Before RAG: The Knowledge Problem
Large language models encode knowledge in their parameters during pretraining, but this knowledge has a cutoff date, can be hallucinated with false confidence, and cannot be updated without expensive retraining. The RAG paper (arXiv:2005.11401) by Patrick Lewis and colleagues at Facebook AI Research (2020) introduced a cleaner solution: separate knowledge storage from the language model entirely.
The RAG Architecture
RAG combines two components:
-
Retriever: Given a query, find the most relevant documents from a large corpus using dense vector search. The paper uses Dense Passage Retrieval (DPR), which encodes queries and passages with separate BERT models and finds nearest neighbors in embedding space.
-
Generator: Given the query and the retrieved documents, generate the answer. The paper uses BART, a sequence-to-sequence Transformer, which conditions its generation on both the query and the evidence passages.

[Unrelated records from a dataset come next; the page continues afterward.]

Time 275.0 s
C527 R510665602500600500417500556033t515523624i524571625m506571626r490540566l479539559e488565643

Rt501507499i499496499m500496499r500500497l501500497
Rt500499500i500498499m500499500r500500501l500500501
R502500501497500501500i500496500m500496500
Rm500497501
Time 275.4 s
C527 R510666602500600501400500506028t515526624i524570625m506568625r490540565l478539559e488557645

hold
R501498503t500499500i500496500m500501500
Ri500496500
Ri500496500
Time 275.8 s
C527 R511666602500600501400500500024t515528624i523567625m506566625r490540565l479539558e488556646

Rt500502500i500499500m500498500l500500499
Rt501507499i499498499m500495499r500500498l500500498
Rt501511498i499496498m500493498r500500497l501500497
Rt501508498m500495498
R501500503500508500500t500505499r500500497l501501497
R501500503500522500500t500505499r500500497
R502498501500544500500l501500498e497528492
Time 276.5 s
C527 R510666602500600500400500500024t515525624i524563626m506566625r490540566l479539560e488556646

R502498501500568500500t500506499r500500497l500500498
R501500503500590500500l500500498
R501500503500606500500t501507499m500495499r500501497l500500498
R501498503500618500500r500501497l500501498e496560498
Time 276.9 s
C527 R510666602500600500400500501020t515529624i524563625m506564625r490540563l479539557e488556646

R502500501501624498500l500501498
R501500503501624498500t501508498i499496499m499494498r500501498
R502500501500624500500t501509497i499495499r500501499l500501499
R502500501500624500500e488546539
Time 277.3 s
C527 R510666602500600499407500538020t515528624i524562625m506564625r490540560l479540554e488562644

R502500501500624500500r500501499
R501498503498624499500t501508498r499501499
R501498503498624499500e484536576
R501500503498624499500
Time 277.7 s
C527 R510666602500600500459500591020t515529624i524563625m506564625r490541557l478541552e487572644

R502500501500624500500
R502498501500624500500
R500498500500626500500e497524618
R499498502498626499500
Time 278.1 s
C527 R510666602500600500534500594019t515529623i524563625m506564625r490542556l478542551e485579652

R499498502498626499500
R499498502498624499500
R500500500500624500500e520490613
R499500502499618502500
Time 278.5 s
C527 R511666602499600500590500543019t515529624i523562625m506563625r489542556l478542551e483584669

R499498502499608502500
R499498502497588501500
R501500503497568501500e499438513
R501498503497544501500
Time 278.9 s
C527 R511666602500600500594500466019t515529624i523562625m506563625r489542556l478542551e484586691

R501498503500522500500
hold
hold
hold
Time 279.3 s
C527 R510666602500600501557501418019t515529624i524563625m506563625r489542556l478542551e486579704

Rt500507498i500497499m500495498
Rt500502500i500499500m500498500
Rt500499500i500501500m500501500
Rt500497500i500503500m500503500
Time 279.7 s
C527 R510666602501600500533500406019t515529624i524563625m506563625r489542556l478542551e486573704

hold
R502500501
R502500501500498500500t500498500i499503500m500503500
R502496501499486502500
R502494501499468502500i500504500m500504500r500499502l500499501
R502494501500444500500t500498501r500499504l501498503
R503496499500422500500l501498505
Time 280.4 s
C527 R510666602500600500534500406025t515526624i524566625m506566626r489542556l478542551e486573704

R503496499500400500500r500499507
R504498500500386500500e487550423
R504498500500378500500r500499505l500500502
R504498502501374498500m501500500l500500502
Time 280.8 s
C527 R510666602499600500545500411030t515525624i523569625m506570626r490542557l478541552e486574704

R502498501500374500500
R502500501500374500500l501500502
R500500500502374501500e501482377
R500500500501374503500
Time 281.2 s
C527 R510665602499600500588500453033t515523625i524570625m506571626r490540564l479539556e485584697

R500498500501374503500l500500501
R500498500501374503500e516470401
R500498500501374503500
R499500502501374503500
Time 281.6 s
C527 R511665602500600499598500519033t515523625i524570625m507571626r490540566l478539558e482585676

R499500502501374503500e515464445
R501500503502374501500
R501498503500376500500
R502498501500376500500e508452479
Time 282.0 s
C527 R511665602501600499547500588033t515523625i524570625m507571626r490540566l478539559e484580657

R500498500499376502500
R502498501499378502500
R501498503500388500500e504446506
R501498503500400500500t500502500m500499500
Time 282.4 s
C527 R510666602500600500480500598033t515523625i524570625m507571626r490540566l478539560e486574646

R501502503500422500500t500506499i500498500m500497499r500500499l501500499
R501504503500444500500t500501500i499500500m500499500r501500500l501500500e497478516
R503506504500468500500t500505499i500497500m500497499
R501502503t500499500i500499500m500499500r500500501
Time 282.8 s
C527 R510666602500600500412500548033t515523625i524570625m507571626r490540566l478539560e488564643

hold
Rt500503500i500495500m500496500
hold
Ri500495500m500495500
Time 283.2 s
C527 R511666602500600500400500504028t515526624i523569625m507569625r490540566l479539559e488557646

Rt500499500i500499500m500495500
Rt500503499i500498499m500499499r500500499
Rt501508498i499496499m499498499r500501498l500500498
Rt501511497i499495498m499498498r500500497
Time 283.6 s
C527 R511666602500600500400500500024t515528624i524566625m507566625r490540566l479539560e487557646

The retriever and generator are trained jointly end-to-end, with the retrieval probabilities marginalized over in the loss function.
RAG-Sequence vs RAG-Token
The paper introduces two variants:
RAG-Sequence retrieves a single set of documents per query, then generates the complete answer conditioned on those documents. This is conceptually simpler and works well for most QA tasks.
RAG-Token retrieves a fresh set of documents at each generation step, potentially switching knowledge sources mid-sequence. This is more flexible but computationally expensive.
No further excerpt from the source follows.